- Qaleh-ye Aqa Hasan Location within Iran
- Coordinates: 35°08′33″N 59°53′53″E﻿ / ﻿35.14250°N 59.89806°E
- Country: Iran
- Province: Razavi Khorasan
- County: Zaveh
- District: Soleyman
- Rural District: Saq

Population (2016)
- • Total: 3,499
- Time zone: UTC+3:30 (IRST)

= Qaleh-ye Aqa Hasan =

Village in Razavi Khorasan province, Iran

Qaleh-ye Aqa Hasan (قلعه اقاحسن) (Note: Also romanized as Qal‘eh Āqa Ḩasan, Qal’eh-e-Āqā Hasan, and Qal‘eh-ye Āqā Ḩasān; also known as Āqā Ḩasan) is a village in, and the capital of, Saq Rural District in Soleyman District of Zaveh County, Razavi Khorasan province, Iran.

==Demographics==
===Population===
At the time of the 2006 National Census, the village's population was 3,183 in 748 households, when it was in Soleyman Rural District of the former Jolgeh Zaveh District in Torbat-e Heydarieh County.
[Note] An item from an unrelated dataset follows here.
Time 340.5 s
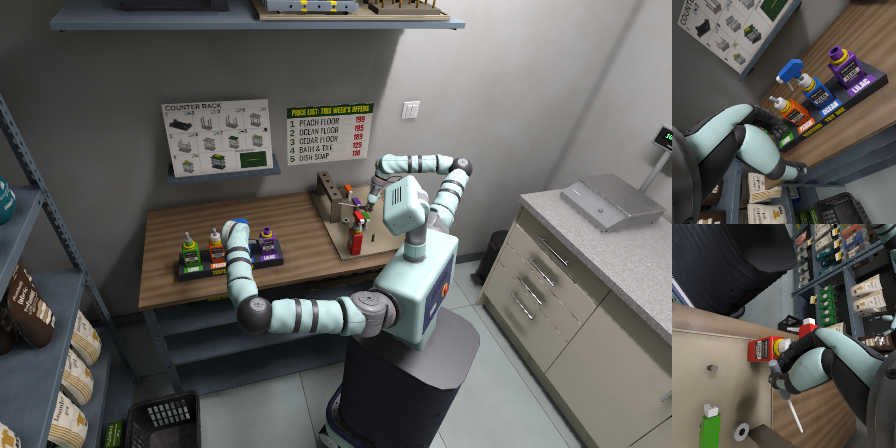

The following census in 2011 counted 3,261 people in 916 households, by which time the district had been separated from the county in the establishment of Zaveh County. The rural district was transferred to the new Soleyman District, and Qaleh-ye Aqa Hasan was transferred to Saq Rural District created in the same district. The 2016 census measured the population of the village as 3,499 people in 1,064 households.